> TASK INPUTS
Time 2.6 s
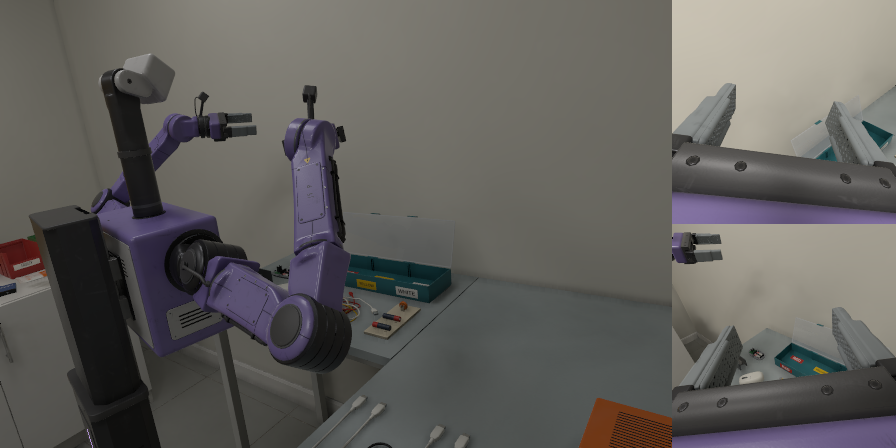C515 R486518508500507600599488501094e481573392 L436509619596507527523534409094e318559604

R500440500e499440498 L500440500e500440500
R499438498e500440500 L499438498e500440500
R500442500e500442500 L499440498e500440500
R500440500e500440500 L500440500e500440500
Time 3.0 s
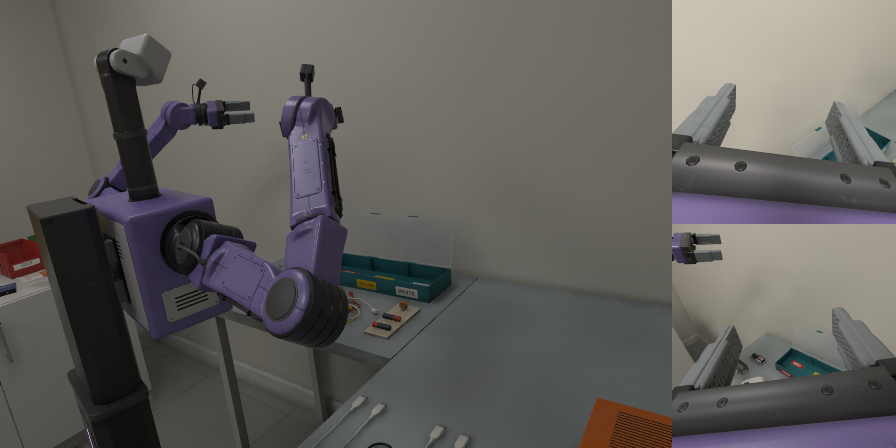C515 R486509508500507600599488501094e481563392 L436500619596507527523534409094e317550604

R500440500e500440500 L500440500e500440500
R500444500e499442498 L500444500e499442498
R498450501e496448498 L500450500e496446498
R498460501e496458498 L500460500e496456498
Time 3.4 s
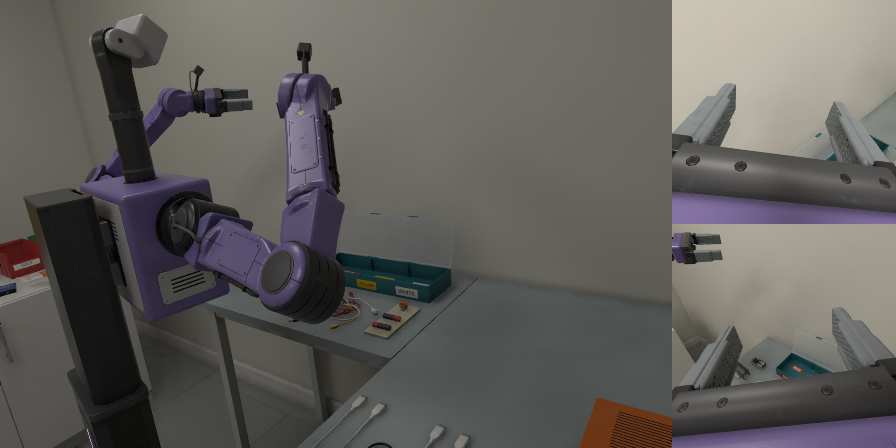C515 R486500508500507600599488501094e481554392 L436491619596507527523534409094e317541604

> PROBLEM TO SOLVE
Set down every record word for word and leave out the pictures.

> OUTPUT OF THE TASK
Time 2.6 s
C515 R486518508500507600599488501094e481573392 L436509619596507527523534409094e318559604

R500440500e499440498 L500440500e500440500
R499438498e500440500 L499438498e500440500
R500442500e500442500 L499440498e500440500
R500440500e500440500 L500440500e500440500
Time 3.0 s
C515 R486509508500507600599488501094e481563392 L436500619596507527523534409094e317550604

R500440500e500440500 L500440500e500440500
R500444500e499442498 L500444500e499442498
R498450501e496448498 L500450500e496446498
R498460501e496458498 L500460500e496456498
Time 3.4 s
C515 R486500508500507600599488501094e481554392 L436491619596507527523534409094e317541604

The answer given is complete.